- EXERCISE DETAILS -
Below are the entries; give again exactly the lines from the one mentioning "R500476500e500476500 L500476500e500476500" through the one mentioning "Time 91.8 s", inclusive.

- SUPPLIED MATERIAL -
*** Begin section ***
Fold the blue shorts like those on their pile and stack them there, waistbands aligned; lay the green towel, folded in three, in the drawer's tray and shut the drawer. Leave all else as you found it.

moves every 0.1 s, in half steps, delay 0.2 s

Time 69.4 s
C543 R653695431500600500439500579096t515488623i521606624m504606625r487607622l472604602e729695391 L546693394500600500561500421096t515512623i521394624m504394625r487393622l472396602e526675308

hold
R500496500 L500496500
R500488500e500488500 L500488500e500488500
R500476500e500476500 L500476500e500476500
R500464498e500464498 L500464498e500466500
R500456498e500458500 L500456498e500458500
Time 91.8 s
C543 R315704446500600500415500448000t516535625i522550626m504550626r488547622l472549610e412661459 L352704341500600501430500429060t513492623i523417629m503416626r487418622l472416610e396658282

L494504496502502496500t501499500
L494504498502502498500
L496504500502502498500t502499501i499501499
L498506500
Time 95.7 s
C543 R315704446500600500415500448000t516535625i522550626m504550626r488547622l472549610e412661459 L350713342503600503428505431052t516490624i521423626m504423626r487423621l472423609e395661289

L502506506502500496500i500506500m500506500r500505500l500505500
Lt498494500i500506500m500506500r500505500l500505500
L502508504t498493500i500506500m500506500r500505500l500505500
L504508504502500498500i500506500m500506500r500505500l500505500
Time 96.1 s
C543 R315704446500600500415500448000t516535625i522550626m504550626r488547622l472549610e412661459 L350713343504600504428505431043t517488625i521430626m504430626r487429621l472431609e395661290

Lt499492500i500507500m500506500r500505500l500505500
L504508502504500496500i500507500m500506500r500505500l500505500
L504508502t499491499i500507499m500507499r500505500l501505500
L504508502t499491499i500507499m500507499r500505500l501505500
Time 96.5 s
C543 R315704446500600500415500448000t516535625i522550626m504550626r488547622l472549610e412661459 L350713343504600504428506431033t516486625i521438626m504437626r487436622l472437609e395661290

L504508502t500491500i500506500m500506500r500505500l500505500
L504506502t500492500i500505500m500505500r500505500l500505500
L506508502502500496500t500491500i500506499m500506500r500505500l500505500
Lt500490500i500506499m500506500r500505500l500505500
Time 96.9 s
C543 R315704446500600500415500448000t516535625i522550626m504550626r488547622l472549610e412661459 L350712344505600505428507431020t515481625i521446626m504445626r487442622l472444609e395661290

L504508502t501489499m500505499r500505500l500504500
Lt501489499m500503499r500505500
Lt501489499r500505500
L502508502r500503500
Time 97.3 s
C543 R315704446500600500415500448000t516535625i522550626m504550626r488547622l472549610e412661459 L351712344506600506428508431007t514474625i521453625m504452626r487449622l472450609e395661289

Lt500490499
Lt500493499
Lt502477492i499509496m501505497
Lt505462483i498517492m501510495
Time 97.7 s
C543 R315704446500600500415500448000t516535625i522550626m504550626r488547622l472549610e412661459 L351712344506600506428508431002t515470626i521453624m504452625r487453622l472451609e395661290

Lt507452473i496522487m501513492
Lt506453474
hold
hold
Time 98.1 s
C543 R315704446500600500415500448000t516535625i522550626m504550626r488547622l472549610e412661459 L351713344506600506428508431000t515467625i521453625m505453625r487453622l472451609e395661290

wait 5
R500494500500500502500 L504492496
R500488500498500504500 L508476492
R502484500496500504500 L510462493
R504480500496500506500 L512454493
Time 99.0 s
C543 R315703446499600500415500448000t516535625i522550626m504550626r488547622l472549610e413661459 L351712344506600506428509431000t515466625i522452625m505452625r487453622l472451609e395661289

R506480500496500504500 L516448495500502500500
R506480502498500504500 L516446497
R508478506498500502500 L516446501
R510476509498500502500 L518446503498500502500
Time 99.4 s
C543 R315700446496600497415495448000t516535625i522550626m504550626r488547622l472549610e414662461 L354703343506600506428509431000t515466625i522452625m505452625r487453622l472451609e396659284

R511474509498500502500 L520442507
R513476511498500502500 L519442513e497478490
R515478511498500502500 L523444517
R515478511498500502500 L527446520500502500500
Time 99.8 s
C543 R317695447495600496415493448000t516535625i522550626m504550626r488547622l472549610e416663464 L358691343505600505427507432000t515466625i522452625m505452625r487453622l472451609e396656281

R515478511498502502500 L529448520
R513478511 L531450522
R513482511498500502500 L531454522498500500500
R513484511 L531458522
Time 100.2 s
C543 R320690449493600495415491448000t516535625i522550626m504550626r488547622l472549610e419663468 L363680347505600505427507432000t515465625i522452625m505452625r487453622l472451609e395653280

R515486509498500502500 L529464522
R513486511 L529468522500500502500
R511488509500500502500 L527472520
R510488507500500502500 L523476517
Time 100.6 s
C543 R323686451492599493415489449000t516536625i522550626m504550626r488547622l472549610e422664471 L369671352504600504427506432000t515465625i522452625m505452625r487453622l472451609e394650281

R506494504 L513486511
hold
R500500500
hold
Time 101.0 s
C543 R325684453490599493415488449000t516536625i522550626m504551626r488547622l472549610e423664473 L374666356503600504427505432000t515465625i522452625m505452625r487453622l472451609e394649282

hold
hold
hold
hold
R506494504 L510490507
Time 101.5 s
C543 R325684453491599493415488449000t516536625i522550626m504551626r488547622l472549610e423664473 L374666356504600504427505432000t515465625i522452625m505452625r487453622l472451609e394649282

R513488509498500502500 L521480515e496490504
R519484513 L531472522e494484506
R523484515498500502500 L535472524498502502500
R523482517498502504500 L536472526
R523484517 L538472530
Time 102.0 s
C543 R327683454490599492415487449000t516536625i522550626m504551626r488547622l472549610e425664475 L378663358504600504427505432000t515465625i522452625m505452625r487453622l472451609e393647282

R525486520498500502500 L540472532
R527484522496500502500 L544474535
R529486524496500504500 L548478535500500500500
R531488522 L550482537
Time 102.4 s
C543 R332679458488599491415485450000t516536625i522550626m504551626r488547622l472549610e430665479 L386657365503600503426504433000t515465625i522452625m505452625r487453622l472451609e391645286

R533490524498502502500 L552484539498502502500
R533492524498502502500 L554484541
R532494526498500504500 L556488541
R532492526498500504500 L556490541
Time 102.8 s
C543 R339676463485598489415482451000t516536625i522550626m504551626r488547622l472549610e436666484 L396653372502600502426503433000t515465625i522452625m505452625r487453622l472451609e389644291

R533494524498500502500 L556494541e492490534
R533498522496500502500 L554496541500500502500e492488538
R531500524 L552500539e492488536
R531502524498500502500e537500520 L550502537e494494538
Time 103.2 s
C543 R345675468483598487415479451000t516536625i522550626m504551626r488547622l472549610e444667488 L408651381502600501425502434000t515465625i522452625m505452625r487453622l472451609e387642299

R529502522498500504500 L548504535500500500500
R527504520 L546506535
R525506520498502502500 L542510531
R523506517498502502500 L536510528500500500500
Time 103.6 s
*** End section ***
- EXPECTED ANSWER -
R500476500e500476500 L500476500e500476500
R500464498e500464498 L500464498e500466500
R500456498e500458500 L500456498e500458500
Time 91.8 s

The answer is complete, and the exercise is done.